Topkapı Palace Museum: Tower of Justice


The basic functions of government, to an even greater extent than those of religion, are
similar in all societies: administration, legislation, and the dispensing of justice. But the
architectural needs differ according to the nature of the relationship between the
governing and the governed. Where governmental functions are centralized in the hands
of a single individual, they are simple and may be exercised in the ruler’s residence;
where the functions are shared by many and established as specialized activities, they
become complex and demand distinct structures. There are, however, no basic formal
solutions for governmental architecture, since the practical needs of government may be
met in any sheltered area that has convenient space for deliberation and administration.
A distinct type is created rather by expressive functions arising from the ideology of the
different systems of political organization (monarchy, theocracy, democracy, etc.) and
from the traditions of the various offices of government (law courts, assembly houses,
city halls, etc.). Governments that exercise power by force rather than by consent tend to
employ the expressive functions of architecture to emphasize their power; they tend to
produce buildings of a monumentality disproportionate to their service to the
community. Those in which the ruler is given divine attributes bring religious
symbolism into architecture. Democratic governments have the responsibility of
expressing in their architecture the aims of the community itself, a difficult task in the
modern world, when the community may be neither small enough to express itself easily
nor homogeneous enough to agree on how to do so.

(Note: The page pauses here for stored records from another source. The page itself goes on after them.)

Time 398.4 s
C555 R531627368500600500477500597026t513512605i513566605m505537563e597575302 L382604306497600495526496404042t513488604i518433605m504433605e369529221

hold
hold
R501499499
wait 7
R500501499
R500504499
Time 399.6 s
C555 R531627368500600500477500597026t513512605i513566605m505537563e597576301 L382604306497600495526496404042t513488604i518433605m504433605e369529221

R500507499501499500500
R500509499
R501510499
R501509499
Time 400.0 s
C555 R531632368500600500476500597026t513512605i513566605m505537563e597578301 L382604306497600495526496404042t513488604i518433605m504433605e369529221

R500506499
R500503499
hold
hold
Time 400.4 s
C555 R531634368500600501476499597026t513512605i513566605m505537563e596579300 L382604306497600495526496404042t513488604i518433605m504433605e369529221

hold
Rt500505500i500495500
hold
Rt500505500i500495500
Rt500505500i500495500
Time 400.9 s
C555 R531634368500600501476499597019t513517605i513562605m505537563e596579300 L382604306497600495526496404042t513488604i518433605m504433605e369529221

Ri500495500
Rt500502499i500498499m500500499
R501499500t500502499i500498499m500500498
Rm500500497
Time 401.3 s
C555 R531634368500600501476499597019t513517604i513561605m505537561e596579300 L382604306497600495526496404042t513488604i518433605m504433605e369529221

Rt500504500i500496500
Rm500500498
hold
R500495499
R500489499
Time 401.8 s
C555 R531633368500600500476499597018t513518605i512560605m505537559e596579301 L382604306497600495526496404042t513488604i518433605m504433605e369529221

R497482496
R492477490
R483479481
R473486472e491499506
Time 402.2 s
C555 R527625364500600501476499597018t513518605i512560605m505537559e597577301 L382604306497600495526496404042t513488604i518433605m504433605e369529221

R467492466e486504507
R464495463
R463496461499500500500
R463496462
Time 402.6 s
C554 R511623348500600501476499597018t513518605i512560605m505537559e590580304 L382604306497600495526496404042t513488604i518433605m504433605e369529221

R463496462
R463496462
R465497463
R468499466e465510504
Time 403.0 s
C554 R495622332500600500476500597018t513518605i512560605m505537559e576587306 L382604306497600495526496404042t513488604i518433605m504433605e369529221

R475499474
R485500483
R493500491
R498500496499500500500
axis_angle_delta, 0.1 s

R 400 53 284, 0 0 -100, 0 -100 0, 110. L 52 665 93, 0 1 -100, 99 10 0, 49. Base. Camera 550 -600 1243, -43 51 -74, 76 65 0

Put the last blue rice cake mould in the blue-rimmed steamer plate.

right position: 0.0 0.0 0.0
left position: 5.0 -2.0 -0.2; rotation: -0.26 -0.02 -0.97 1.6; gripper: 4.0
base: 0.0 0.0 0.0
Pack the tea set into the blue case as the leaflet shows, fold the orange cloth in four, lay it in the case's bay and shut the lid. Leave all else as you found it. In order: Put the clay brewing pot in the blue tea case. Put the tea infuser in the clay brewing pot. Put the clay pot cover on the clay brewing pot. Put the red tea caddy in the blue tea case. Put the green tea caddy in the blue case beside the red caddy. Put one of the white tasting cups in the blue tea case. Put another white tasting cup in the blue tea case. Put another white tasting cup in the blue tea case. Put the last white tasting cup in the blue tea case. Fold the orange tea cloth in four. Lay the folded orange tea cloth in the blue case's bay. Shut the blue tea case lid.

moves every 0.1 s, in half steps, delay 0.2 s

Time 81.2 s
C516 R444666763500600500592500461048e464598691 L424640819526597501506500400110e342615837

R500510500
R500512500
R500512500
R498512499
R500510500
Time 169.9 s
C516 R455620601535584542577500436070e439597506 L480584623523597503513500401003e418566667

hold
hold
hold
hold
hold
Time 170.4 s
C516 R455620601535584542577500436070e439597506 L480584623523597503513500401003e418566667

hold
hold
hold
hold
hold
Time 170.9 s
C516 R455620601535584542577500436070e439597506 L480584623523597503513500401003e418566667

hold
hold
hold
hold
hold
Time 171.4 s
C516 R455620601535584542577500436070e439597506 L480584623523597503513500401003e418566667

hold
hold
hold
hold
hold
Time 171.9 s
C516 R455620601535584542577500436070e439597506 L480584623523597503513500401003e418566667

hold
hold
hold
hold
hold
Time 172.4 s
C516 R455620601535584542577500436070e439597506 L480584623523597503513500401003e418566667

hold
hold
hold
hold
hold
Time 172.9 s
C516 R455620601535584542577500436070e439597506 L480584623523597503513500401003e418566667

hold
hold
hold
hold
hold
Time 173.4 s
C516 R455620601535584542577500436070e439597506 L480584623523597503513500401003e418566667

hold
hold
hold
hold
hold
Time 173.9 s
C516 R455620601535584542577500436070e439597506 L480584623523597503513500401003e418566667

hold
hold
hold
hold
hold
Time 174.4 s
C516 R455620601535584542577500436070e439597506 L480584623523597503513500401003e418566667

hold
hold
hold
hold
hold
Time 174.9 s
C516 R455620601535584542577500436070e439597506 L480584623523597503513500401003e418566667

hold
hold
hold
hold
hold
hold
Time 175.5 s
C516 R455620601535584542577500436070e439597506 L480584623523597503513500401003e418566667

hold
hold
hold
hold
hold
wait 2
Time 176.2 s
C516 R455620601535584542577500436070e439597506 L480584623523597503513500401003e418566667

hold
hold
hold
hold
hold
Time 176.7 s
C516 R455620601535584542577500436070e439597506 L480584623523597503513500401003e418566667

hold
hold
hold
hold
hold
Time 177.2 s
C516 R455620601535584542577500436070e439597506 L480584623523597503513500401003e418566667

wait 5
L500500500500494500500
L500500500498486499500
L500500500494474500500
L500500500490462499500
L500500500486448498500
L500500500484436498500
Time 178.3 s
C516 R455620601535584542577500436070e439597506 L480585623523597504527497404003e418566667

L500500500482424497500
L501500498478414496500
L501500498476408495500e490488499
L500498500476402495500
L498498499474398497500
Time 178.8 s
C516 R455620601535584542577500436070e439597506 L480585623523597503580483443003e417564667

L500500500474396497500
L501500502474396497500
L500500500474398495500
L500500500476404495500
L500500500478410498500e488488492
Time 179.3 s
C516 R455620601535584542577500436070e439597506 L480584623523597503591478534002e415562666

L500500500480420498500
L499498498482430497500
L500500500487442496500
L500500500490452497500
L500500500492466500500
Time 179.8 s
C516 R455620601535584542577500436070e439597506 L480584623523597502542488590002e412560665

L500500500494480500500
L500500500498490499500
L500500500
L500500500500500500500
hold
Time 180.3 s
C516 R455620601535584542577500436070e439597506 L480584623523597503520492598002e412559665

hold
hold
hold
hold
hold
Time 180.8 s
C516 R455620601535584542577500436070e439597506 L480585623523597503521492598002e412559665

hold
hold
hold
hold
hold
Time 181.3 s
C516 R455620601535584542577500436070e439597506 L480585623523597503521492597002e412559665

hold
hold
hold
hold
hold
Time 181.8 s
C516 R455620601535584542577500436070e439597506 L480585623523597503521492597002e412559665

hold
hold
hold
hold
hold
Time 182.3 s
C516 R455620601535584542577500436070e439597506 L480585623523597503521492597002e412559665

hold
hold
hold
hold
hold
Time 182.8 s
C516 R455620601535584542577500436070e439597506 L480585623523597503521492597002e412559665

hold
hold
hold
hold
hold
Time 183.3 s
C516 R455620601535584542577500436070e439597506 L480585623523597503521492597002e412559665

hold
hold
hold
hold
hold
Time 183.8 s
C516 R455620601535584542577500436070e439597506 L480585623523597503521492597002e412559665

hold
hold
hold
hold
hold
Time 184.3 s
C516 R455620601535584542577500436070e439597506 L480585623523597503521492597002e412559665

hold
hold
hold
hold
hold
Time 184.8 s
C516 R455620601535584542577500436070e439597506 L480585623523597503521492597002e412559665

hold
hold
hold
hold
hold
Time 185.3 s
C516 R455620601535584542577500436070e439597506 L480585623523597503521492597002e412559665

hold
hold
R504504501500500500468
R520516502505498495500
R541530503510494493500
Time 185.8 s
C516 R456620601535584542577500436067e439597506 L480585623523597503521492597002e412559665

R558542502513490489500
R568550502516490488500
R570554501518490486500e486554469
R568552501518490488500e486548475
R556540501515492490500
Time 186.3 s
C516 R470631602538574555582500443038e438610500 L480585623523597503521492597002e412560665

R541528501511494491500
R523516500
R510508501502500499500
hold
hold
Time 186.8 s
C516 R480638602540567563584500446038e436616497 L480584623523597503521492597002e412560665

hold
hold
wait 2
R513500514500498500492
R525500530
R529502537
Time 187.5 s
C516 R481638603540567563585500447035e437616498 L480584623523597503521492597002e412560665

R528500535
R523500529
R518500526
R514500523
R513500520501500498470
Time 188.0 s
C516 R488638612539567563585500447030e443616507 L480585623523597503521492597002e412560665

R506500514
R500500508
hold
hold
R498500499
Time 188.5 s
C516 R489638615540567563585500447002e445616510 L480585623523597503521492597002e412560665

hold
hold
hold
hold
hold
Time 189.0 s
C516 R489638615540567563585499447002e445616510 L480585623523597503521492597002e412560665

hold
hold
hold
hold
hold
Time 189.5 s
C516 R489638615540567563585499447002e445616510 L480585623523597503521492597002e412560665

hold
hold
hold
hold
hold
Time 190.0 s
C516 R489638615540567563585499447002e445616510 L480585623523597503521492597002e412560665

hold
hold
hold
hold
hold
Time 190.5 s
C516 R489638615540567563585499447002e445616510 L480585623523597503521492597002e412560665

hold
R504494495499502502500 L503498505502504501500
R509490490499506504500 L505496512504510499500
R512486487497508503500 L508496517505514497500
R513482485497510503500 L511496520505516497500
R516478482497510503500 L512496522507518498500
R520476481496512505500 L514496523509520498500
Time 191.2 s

The simple democratic processes of the Greek city-states and the medieval free towns
produced governmental architecture on a domestic scale, while the Roman Empire and
later monarchies seldom made important distinctions between the palace and the seat of
state functions. The widespread growth of representative government and the increase
in the size and functions of the state in the 19th century created a great variety of
buildings, some for entirely new uses. Some examples are: first, capitols, courthouses,
parliament buildings, printing offices, and mints and, later, post offices,
embassies, archives, secretariats, and even laboratories, when the work, the increased
personnel, and the complexity of mechanical aids demanded specialized architectural
solutions. Bureaucracy, for better or for worse, has made governmental architecture
more important than at any time in history.